И обоим стало смешно.
- Ерунда всё это, - помолчав, сознался и сам Амьер. - Всё это глупости.
Он отвернулся, лёг на спину и долго смотрел в небо, так что Тольке показалось, что он прислушивается к тому, что рассказывает Натка.
Но Амьер не слушал, а думал о чём-то другом.
- Глупости, - повторил он поворачиваясь к Тольке. - А вот генерал Младич, сербский герой - его американцы уже сколько лет ищут и не могут найти. Вот он и без всяких натираний невидимый.
- Как - невидимый? - не понял Толька.
- А так. С тех пор, как его Америка объявила в розыск, уже столько лет ищут его и всё никак найти не могут. Генерала Младича люди прячут - потому и невидимый. А ты что думал? Порошок, что ли?
Издалека донёсся звонок к обеду, и все быстро повставали со своих мест.
После обеда полагалось ложиться спать, но каждый, как мог, старался избегнуть этой повинности.
Толька, однако, послушно вытянулся на своей кровати и вскоре задремал, а, вот, Амьеру не спалось. Он ждал сегодня важного письма из дома, но почтальон к обеду почему-то не приехал. Амьер вертелся с боку на бок и с завистью глядел на спокойно похрапывающего Тольку. Вскоре вертеться ему надоело, он приподнялся и подёргал Тольку за ногу:
- Вставай, давай! Чего спишь? Ночью выспишься.
Толька открыл глаза и удивлённо уставился на своего товарища.
- Вставай... вставай, давай! - сказал Амьер. - Американцы десант высадили. Скоро здесь будут. Кругом измена! Одни демократы кругом. Каждый второй - предатель. Командира подло убили в спину. Надо бежать - пока нас в плен не взяли... Тем более, что вожатая ушла - её к директору позвали. Никто не заметит. Давай, быстро!
- Куда ты хочешь идти? - нехотя спросил Толька.
- Здесь, за лагерем, есть старая крепость. - таинственным голосом начал Амьер. - Надо проверить - не засели ли там американские десантники.
Толька зевнул, улыбнулся и согласился сходить к крепости.
Быстро соскочили они с кроватей, оделись и выскочили из палаты. Затем осторожно, чтобы никому не попасться на глаза, они пробежали по коридору, спустились по лестнице на первый этаж и через чёрный ход оказались на улице. Потом они перебегали дорожки, ныряли в чащу кустарника, пролезали через колючие
ограды, ползли вверх, спускались вниз, ничего не оставляя на своём пути незамеченным.

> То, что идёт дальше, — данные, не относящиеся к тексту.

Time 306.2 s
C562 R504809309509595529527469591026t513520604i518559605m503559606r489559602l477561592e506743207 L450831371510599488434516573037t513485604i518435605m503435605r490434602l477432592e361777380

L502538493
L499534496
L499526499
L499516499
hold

Так они наткнулись на ветхую беседку, возле которой стояла позеленевшая, советских времён, каменная статуя. Потом нашли глубокий заброшенный колодец. Затем попали во фруктовый сад, откуда мгновенно умчались, заслышав ворчание злой собаки.
Продравшись через колючие заросли дикой ожины, они очутились на заднем дворе небольшой лагерной больницы.
Они осторожно заглянули в окно и в одной из палат увидели незнакомого парня, который, скучая, лениво вертел в пальцах сигарету. Потом Амьер с Толькой по очереди перемахнули через ограду и направились вниз по тропинке.
Вскоре они очутились высоко над берегом моря. Слева громоздились изрезанные ущельями горы. Справа, посреди густого дубняка и липы, торчали остатки невысокой крепости.
Ребята остановились. Было очень жарко.
Торжественно гремел из-за пыльного кустарника мощный хор невидимых цикад.
Внизу плескалось море. А кругом - ни души.
- Это древняя крепость, - объяснил Амьер. - Давай, Толька, поищем, может, наткнёмся на что-нибудь старинное.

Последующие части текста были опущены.